Exporting embeddings for current PinSAGE implementation

Hi, I am referring to the following implementation of pinSAGE : https://github.com/dmlc/dgl/tree/master/examples/pytorch/pinsage

I had a few questions regarding it -

  1. Is it using the user features? If yes, where? I can see item features being used, but can’t understand where the user features are used.
  2. the readme in repo says that it learns embeddings for each node, instead of getting it as a function of node features. but i can’t understand how its being done, and how do we export the node embeddings.

Wouldn’t something simple like :

with torch.no_grad():
    item_batches = torch.arange(g.number_of_nodes(item_ntype)).split(args.batch_size)
    h_item_batches = []
    for blocks in dataloader_test:
        for i in range(len(blocks)):
            blocks[i] = blocks[i].to(device)
        h_item_batches.append(model.get_repr(blocks))
    h_item = torch.cat(h_item_batches, 0)
    torch.save(h_item,"embeddings.pth")

work to save the embeddings even if the graph g is different from what we trained on?

Please let me know if i couldn’t explain some parts of the questions, or if more details are needed

Also, are there any tips on improving the training speed? Because right now the dataloader is very slow, and GPU is mostly sitting idle. The time of dataloader for 1 step is greater than 100s while GPU completes 1 step in <1sec. I have increased number of workers to 15, but even than isn’t helpful in such large time for sampling

Is it using the user features? If yes, where? I can see item features being used, but can’t understand where the user features are used.

PinSAGE is not using user features. It only learns the representation of items, and the training loss is also comparing whether two items are relevant.

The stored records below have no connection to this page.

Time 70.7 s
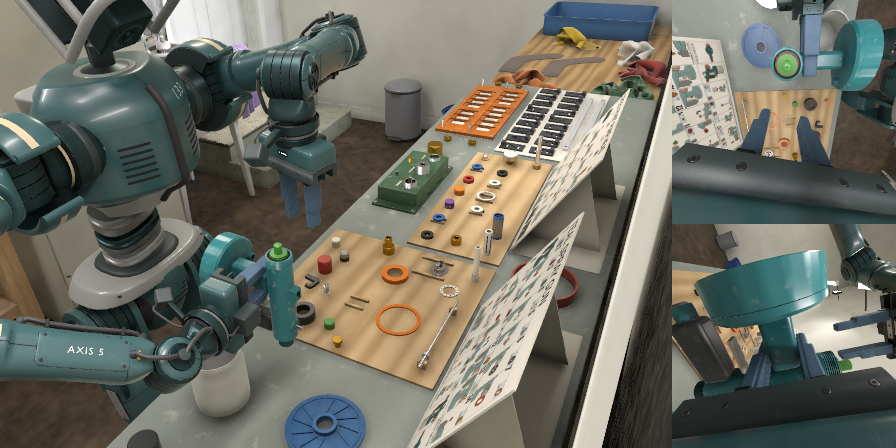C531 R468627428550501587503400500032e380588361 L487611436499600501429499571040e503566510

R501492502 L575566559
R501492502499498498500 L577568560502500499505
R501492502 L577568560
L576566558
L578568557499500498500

the readme in repo says that it learns embeddings for each node, instead of getting it as a function of node features. but i can’t understand how its being done, and how do we export the node embeddings.

Essentially each item has its own learnable vector as parameter. This is reflected by the fact that the item ID itself is an integral feature in https://github.com/dmlc/dgl/blob/master/examples/pytorch/pinsage/model.py#L48-L49 (or the item embedding matrix created in https://github.com/dmlc/dgl/blob/master/examples/pytorch/pinsage/model_sparse.py#L88 if you are looking for sparse embedding updates).

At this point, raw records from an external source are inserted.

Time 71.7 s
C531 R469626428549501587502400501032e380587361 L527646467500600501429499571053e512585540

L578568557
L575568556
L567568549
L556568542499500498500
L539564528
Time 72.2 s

That being said, your demo code is correct for saving the embeddings, because the output from PinSAGE model is indeed the representation we use later for nearest neighbor lookup etc. However, the PinSAGE model provided here is a transductive model, meaning that it cannot be migrated to a completely different graph. This is because we have the item embedding matrix as a learnable parameter. The reason for having that is because assigning a learnable embedding for each item performs better than just using the item features on the public datasets we have tested (MovieLens & Nowplaying-RS).

Also, are there any tips on improving the training speed? Because right now the dataloader is very slow, and GPU is mostly sitting idle.

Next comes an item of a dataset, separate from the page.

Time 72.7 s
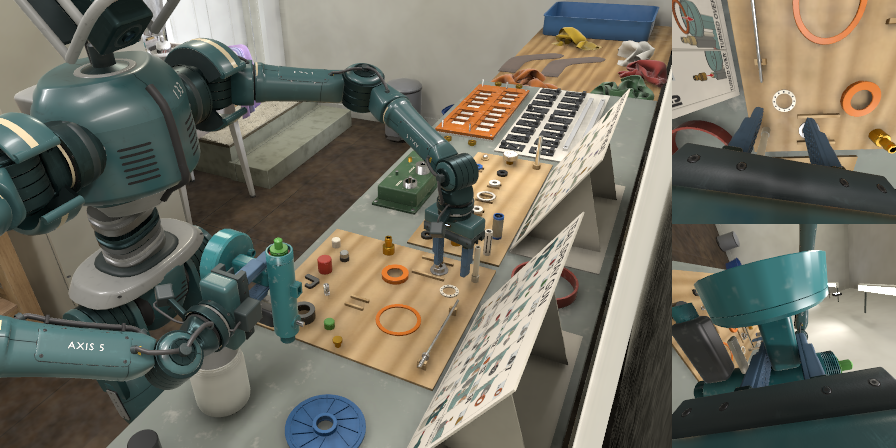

This is a good question. Actually, the computation of PinSAGE model is so light that the time spent in sampling takes over as one of the major bottleneck (and the sampling algorithm is indeed quite complex as well). This is observed in most GNN models in neighbor sampling.

However, 100 seconds for 1 training step sounds strange to me. What are your arguments of PinSAGE sampler? And what is the size (number of users/items/interactions) of your graph?

Thanks.

Hi, thanks for the detailed reply.
My graph has around 150m edges and 1m nodes.

I had run it for
layers=2,hidden_dims=256, num_neighbours=3, num_random_walks=10,random_walk_length=2, batch_size 500000.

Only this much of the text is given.